Thanks! The tool is neat, and it’s close to the approach I’d want to see.
I don’t see how you can say both that it will “almost never” be the case that NYC will “hit 1% cumulative incidence after global 1% cumulative incidence” but also that it would surprise you if you can get to where your monitored cities lead global prevalence?
Sorry, this is poorly phrased by me. I meant that it would surprise me if there’s much benefit from adding a few additional cities.
Possibly! That would certainly be a convenient finding (from my perspective) if it did end up working out that way.
Thank you, this is fascinating. Is there an option to monitor wastewater just from airports (as well as generally for a whole city)? Then anything brought in on international flights might be less diluted and you might be able to detect it sooner, idk?
I realise that the world is a little bit different than in 1918, but given that the Spanish Flu was spread by troop movements, I wonder what the various militaries are doing and if they see themselves as having a role in pandemic prevention?
The NAO ran a pilot where we worked with the CDC and Ginkgo to collect and sequence pooled airplane toilet waste. We haven’t sequenced these samples as deeply as we would like to yet, but initial results look very promising.
Militaries are generally interested in this kind of thing, but primarily as biodefense: protecting the population and service members.

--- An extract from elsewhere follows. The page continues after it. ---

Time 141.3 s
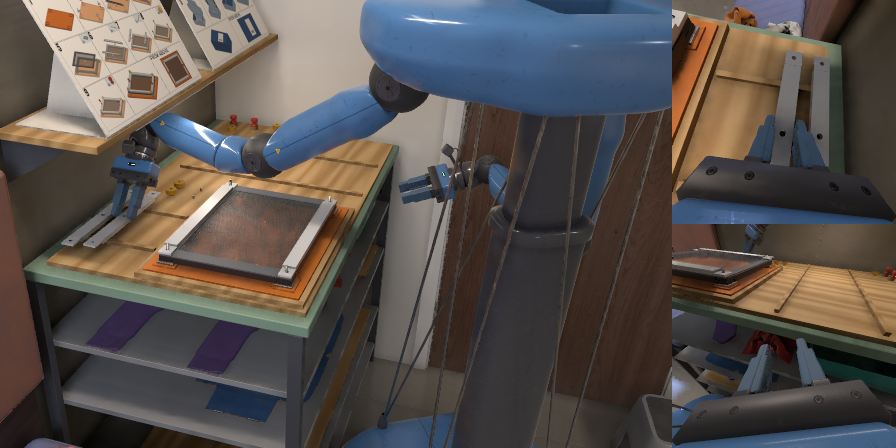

Thanks for the post! This may not be helpful, but one thing I would be curious to see would be how the dispersion coefficient k (Discussed here; I’m sure there’s a better reference source) affected the importance of having many sites. With COVID, a lot of transmission came from superspreader events, which intuitively would increase the variance of how quickly it spread in different sites. On the other hand, the flu has a low proportion of superspreader events, so testing in a well connected site might explain more of the variance?
I haven’t done or seen any modeling on this, but intuitively I would expect the variance due to superspreading to have most of its impact in the very early days, when single superspreading events can meaningfully accelerate the progress of the pandemic in a specific location, and to be minimal by the time you get to ~1% cumulative incidence?